By Andrew Topping, Local Democracy Reporter
A Mansfield secondary school where pupils “do not get a good deal” has been graded as “inadequate” by inspectors in a damning report.
Ofsted inspectors found some pupils at the Brunts Academy “feel unsafe” because of the “disrespectful behaviour” of some other children.
Issues with swearing, derogatory, sexualised and homophobic language were found, with a report revealing some pupils found this had been “normalised”.
The inspection, which took place in November, found a lack of confidence in staff around bullying and pupils not being “prepared for life in modern Britain”.
It comes amidst a backdrop of what the watchdog describes as a “legacy of under-resourcing and instability”.
Disadvantaged children have not always benefited from the extra resources provided for them, inspectors said, while children with special educational needs (SEND) did not receive the support they are entitled to.
The inspectors said current school and trust leaders stabilised the academy following a “turbulent period of staff turnover”, including restoring morale.
Funding has also been reinstated to levels that they “should be”, but weaknesses “have not [been addressed] … effectively”.
However, concerns were raised about curriculum not being of “good quality”, while some teachers’ expectations of pupils were “not high enough”.
Other concerns from the watchdog included “poorly-promoted” personal development of pupils, including for PSHE lessons, while students also have a “limited understanding of British values”.
Praise was given, however, to the school’s sixth form, where pupils “feel safe and well cared for”, despite the post-16 provision still being graded as ‘requires improvement’.
The Park Avenue school, which has 1,474 pupils, was graded as “inadequate” for its quality of education, behaviour and attitudes, personal development, and leadership and management.
Inspectors said: “Some pupils feel unsafe. They are concerned about the disrespectful behaviour of others.
“Pupils experience swearing and derogatory language, including sexualised and homophobic language.
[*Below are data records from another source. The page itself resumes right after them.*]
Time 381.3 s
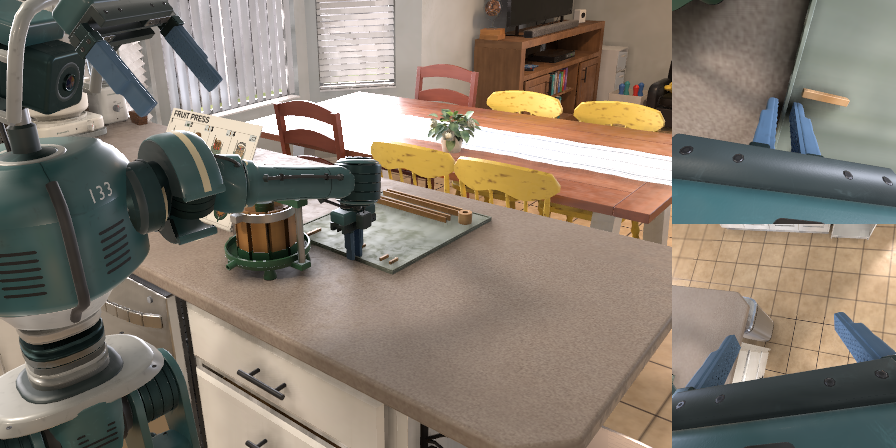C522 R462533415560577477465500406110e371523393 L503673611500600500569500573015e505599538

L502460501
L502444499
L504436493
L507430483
They say this has become normalised.
“Leaders have not been vigilant when checking the safety and well-being of pupils who have experienced harm, including from harmful sexual behaviour.
“Leaders must ensure that pupils at risk are appropriately supported.
“They should ensure that all safeguarding records are centralised, in accordance with the school’s policy.
“They should use information from these records to inform the personal development programme.”
In its previous inspection, which took place in 2017, the academy was graded as ‘good’.
The academy has since left its former education trust, The Evolve Trust, moving to The Greenwood Academies Trust in December.
A Greenwood spokesperson said: “The challenges identified by the inspection are those we were aware needed to be addressed.
“We have already been working closely with the academy leaders and staff to address these matters as quickly and effectively as possible.
“We take these issues with the utmost seriousness, and nothing is more important than the safety, wellbeing and education of our pupils and ensuring this is our immediate and top priority.
“Becoming part of our trust means our team of experts in teaching and learning, curriculum, safeguarding and other areas are able to work closely alongside leaders in the academy.
“Together, they have already started putting into place the necessary actions which will enable us to rapidly drive forward significant changes for the benefit of pupils, families and colleagues.
“We will continue to keep parents and carers informed about the positive changes happening within the academy.
“We are confident strong relationships with our parents and carers, the dedication of our colleagues and the deep care we have for our pupils, coupled with our expertise as a trust, will enable the academy to live up to our shared vision to provide the best possible education for our young people.”